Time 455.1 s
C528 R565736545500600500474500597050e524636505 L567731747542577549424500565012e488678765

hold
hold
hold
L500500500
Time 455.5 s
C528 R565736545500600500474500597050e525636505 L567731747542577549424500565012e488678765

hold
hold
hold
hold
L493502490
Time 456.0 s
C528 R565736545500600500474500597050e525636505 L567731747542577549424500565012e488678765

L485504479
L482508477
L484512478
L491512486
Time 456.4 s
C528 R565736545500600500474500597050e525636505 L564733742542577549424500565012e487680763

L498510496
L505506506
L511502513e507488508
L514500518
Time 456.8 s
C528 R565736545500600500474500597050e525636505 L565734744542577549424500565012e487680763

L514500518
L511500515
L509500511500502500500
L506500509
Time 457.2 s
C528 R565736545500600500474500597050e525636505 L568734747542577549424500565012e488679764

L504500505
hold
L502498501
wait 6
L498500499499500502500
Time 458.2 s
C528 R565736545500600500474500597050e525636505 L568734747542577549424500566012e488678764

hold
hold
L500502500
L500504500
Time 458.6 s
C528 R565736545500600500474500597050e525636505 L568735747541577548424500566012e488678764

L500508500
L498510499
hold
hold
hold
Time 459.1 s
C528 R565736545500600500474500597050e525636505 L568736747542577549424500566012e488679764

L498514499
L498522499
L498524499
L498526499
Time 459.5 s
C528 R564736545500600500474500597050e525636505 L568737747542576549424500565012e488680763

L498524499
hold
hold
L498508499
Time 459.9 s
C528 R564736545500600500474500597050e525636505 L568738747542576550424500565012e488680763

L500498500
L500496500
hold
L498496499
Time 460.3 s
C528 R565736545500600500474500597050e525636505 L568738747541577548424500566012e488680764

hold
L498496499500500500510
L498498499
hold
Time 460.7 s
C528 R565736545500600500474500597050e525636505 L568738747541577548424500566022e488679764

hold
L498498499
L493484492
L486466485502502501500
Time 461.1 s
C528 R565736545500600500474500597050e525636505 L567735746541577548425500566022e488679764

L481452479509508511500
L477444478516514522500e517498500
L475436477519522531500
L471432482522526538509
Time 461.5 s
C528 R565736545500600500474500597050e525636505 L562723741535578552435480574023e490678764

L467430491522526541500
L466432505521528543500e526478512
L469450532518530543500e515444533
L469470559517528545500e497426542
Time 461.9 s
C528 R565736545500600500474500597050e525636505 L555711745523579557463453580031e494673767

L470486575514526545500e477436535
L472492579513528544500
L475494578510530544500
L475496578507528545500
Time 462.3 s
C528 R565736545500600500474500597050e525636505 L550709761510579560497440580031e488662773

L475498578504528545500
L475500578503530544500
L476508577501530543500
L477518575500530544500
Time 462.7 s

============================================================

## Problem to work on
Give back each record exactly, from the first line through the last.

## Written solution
Time 455.1 s
C528 R565736545500600500474500597050e524636505 L567731747542577549424500565012e488678765

hold
hold
hold
L500500500
Time 455.5 s
C528 R565736545500600500474500597050e525636505 L567731747542577549424500565012e488678765

hold
hold
hold
hold
L493502490
Time 456.0 s
C528 R565736545500600500474500597050e525636505 L567731747542577549424500565012e488678765

L485504479
L482508477
L484512478
L491512486
Time 456.4 s
C528 R565736545500600500474500597050e525636505 L564733742542577549424500565012e487680763

L498510496
L505506506
L511502513e507488508
L514500518
Time 456.8 s
C528 R565736545500600500474500597050e525636505 L565734744542577549424500565012e487680763

L514500518
L511500515
L509500511500502500500
L506500509
Time 457.2 s
C528 R565736545500600500474500597050e525636505 L568734747542577549424500565012e488679764

L504500505
hold
L502498501
wait 6
L498500499499500502500
Time 458.2 s
C528 R565736545500600500474500597050e525636505 L568734747542577549424500566012e488678764

hold
hold
L500502500
L500504500
Time 458.6 s
C528 R565736545500600500474500597050e525636505 L568735747541577548424500566012e488678764

L500508500
L498510499
hold
hold
hold
Time 459.1 s
C528 R565736545500600500474500597050e525636505 L568736747542577549424500566012e488679764

L498514499
L498522499
L498524499
L498526499
Time 459.5 s
C528 R564736545500600500474500597050e525636505 L568737747542576549424500565012e488680763

L498524499
hold
hold
L498508499
Time 459.9 s
C528 R564736545500600500474500597050e525636505 L568738747542576550424500565012e488680763

L500498500
L500496500
hold
L498496499
Time 460.3 s
C528 R565736545500600500474500597050e525636505 L568738747541577548424500566012e488680764

hold
L498496499500500500510
L498498499
hold
Time 460.7 s
C528 R565736545500600500474500597050e525636505 L568738747541577548424500566022e488679764

hold
L498498499
L493484492
L486466485502502501500
Time 461.1 s
C528 R565736545500600500474500597050e525636505 L567735746541577548425500566022e488679764

L481452479509508511500
L477444478516514522500e517498500
L475436477519522531500
L471432482522526538509
Time 461.5 s
C528 R565736545500600500474500597050e525636505 L562723741535578552435480574023e490678764

L467430491522526541500
L466432505521528543500e526478512
L469450532518530543500e515444533
L469470559517528545500e497426542
Time 461.9 s
C528 R565736545500600500474500597050e525636505 L555711745523579557463453580031e494673767

L470486575514526545500e477436535
L472492579513528544500
L475494578510530544500
L475496578507528545500
Time 462.3 s
C528 R565736545500600500474500597050e525636505 L550709761510579560497440580031e488662773

L475498578504528545500
L475500578503530544500
L476508577501530543500
L477518575500530544500
Time 462.7 s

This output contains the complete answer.